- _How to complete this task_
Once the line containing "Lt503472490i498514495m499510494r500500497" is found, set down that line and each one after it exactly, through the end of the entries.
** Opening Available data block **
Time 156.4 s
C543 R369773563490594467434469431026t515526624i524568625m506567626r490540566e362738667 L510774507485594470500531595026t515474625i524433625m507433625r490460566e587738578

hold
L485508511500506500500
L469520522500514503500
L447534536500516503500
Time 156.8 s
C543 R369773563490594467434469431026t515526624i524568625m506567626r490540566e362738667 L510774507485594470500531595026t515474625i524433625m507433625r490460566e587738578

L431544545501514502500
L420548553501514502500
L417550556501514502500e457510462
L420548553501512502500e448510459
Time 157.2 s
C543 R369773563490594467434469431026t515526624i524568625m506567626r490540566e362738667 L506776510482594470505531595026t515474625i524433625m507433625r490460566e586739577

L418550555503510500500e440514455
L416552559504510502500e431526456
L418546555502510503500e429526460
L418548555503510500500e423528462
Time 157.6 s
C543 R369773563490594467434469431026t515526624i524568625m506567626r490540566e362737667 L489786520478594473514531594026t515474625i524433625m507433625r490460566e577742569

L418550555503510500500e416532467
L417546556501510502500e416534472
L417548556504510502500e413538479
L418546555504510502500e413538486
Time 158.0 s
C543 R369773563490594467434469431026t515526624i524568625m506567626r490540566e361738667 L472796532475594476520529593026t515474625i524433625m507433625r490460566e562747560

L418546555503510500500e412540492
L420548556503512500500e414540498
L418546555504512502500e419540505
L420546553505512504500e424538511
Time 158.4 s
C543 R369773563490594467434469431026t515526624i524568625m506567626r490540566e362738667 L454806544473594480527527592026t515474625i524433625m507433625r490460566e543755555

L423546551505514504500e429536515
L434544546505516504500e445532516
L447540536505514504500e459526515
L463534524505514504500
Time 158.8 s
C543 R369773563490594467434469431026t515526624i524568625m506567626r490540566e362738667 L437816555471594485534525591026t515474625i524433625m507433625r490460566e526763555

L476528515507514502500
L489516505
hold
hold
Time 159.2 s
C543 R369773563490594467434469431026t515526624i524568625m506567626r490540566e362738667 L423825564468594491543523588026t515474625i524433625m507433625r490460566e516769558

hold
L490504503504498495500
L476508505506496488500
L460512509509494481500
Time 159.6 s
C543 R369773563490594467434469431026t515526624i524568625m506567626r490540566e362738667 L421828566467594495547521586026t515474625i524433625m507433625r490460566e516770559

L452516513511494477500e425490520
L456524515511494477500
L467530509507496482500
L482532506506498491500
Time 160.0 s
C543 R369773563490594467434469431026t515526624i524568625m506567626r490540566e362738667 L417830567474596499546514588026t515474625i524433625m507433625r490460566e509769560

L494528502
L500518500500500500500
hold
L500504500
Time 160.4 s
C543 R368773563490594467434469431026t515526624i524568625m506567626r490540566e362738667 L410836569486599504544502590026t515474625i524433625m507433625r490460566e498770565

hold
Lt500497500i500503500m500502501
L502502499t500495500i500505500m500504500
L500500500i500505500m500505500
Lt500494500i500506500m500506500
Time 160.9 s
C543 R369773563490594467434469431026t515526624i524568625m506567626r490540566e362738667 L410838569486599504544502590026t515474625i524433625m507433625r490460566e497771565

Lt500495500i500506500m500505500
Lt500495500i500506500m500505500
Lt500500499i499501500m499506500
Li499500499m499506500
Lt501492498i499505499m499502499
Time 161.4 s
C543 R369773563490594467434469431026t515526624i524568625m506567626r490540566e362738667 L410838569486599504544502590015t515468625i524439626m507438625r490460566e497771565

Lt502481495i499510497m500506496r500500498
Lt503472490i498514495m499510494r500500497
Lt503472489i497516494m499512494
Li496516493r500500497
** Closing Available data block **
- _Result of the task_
Lt503472490i498514495m499510494r500500497
Lt503472489i497516494m499512494
Li496516493r500500497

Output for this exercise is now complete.